An old cowboy closed the ‘ol barn door,
Then headed for the warmth of the house.
A Christmas poem ran thru his head,
About, “not even a mouse.”

The stars shined ever so brightly,
Twinkling in the sky tonight.
They’d showed the way to Mary’s baby
He then quietly sang, “Silent Night.”

Looking up to the heavens he smiled,
He sure was blessed to finally see,
What God had laid out for this cowboy
And just how all this life should be.

God’s goal seemed to be every Christmas
Was for him to live to see one more,
To feel and see the important things,
Remembering what went on before.

So he thought about the warmth inside,
Family, and all the Christmas cheer.
That he would feel it all again
The things he loved so near and dear.

Then he thought he heard ‘ol Santa’s sleigh,
Looking up, he knew that he was sure.
He saw the man in the bright red suit,
Christmas seemed to still be just as pure.

Brought a new horse once again this year,
To a little girl asleep upstairs,
And no matter how you know Santa,
This ol Santa brought it with care.

She would ride and see ‘ol Grandpa’s ranch,
She’d gather cattle with this old man,
She’d ride and rope like cowgirls of old,
It'd teach her to be all that she can.

Morning he’d hear screams, of wild delight
“Let’s ride now”; he knew what she will say,
And he knew that his Christmas present
Would be his—when they rode each day.

© 2015, Bill Hickman
This poem may not be reprinted or reposted without the author's permission.





Waking up a Cowboy


Waking up for a rodeo cowboy is hard late in life,
My moans and groans, seem to always bring strange looks from my wife.
She tells me to quiet down already, so she can get some sleep,
But I can’t because the pain is irregular and yes, deep.

There was that bull in Abilene that stepped right on my shin,
Then that crazy bronc in Phoenix that stepped right there again.
They shoot a sharp twinge each and every morning getting my weight,
The twist they cause each time hits my back which isn’t great.

Then there’s my left arm from Cheyenne that was darn near torn off,
My neck was jarred everywhere, hitting hard dirt missing soft.
I sit and wait for parts to wake up different each day,
Seems each part has different schedule, that’s a price I pay.

When I was climbing up in those chutes, the nodding of my head,
Didn’t think my future be so hard just getting out of bed.
Once my morning ordeal is over I’m raring to go,
But each night as I lay down know getting up will be slow.
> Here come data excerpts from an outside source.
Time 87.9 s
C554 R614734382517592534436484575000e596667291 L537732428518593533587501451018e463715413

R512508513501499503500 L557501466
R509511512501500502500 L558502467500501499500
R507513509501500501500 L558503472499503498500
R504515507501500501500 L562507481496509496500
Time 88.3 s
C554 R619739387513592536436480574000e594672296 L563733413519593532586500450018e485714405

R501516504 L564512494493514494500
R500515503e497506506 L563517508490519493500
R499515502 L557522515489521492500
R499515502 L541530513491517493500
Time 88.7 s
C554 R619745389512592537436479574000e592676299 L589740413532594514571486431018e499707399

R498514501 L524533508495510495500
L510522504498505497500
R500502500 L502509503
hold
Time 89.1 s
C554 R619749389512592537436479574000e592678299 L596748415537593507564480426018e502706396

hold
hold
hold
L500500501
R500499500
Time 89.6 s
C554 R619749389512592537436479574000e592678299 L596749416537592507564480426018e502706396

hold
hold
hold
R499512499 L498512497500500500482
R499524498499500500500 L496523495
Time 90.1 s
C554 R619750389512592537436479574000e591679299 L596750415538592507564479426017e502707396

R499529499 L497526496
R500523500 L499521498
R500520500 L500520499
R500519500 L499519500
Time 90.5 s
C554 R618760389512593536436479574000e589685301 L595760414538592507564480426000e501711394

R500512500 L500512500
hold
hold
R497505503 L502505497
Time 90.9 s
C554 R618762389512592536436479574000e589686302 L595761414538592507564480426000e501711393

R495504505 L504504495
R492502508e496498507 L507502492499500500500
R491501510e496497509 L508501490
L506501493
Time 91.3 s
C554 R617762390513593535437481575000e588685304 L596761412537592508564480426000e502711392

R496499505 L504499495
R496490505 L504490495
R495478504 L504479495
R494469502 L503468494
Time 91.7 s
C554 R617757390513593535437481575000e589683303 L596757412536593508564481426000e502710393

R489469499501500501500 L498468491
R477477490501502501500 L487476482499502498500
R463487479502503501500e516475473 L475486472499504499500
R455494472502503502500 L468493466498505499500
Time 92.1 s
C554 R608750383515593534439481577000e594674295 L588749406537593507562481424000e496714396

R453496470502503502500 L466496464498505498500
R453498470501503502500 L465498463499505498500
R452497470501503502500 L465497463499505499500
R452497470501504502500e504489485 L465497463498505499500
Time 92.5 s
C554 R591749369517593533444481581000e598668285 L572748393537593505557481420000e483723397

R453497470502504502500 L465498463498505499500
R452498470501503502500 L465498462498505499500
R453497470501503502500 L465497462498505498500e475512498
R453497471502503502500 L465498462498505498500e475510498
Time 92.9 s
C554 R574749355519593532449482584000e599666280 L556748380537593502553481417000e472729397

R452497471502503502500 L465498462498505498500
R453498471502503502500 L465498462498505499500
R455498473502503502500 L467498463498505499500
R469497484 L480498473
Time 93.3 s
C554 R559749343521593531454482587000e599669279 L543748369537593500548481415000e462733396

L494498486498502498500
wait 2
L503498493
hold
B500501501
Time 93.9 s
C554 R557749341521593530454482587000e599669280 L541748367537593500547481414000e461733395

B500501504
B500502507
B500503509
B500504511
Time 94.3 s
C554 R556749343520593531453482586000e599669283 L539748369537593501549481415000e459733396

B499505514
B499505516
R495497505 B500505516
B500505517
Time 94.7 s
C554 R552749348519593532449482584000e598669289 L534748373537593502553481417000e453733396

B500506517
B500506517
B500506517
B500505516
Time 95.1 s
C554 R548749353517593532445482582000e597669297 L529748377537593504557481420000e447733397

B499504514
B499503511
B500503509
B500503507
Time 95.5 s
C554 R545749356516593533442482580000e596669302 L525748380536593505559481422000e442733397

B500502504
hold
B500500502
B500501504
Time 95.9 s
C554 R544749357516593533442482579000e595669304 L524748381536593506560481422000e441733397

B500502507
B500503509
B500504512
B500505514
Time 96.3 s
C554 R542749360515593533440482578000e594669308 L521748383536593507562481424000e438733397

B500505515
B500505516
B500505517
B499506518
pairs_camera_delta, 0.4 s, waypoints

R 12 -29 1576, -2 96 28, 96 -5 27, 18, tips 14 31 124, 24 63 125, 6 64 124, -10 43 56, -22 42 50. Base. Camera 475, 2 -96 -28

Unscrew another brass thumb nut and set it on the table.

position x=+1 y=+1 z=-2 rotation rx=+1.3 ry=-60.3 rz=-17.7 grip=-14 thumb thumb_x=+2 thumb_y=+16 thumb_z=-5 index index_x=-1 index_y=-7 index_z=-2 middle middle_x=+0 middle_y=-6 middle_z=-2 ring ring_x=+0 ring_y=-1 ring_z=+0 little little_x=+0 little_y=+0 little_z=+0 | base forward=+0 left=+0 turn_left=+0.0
Some have asked me if it was worth it each and every day,
I say yes it was because it’s how cowboys get to play.
Ranching serious business, but rodeos that there’s fun.
I think this each day, only - when the pain subsides and is all done.

© 2015, Bill Hickman
This poem may not be reprinted or reposted without the author's permission.




  About Bill Hickman:

I live 10 miles outside Ennis, TX, in a small rural Texas town, approximately 45 miles south of Dallas, TX. I have a small ranch with 4 1/2 horses, (one mini horse, four standard size). I enjoy all aspects of horse activity am fortunate to have enough property/pasture to ride all around on our property and wonderful neighbors that will let me ride on theirs. I do as much horse activities as my property will allow, since keeping the pastures and a small ranch take quite a bit of my time. Two of my horses are finished roping horses, ranched trained, cowey that I can do almost anything with from any type of cattle activity to long trail rides. My other two are one retired mare and one young one that needs lots of finish work. I enjoy living out of town, the quiet, and the wonderful people of Texas.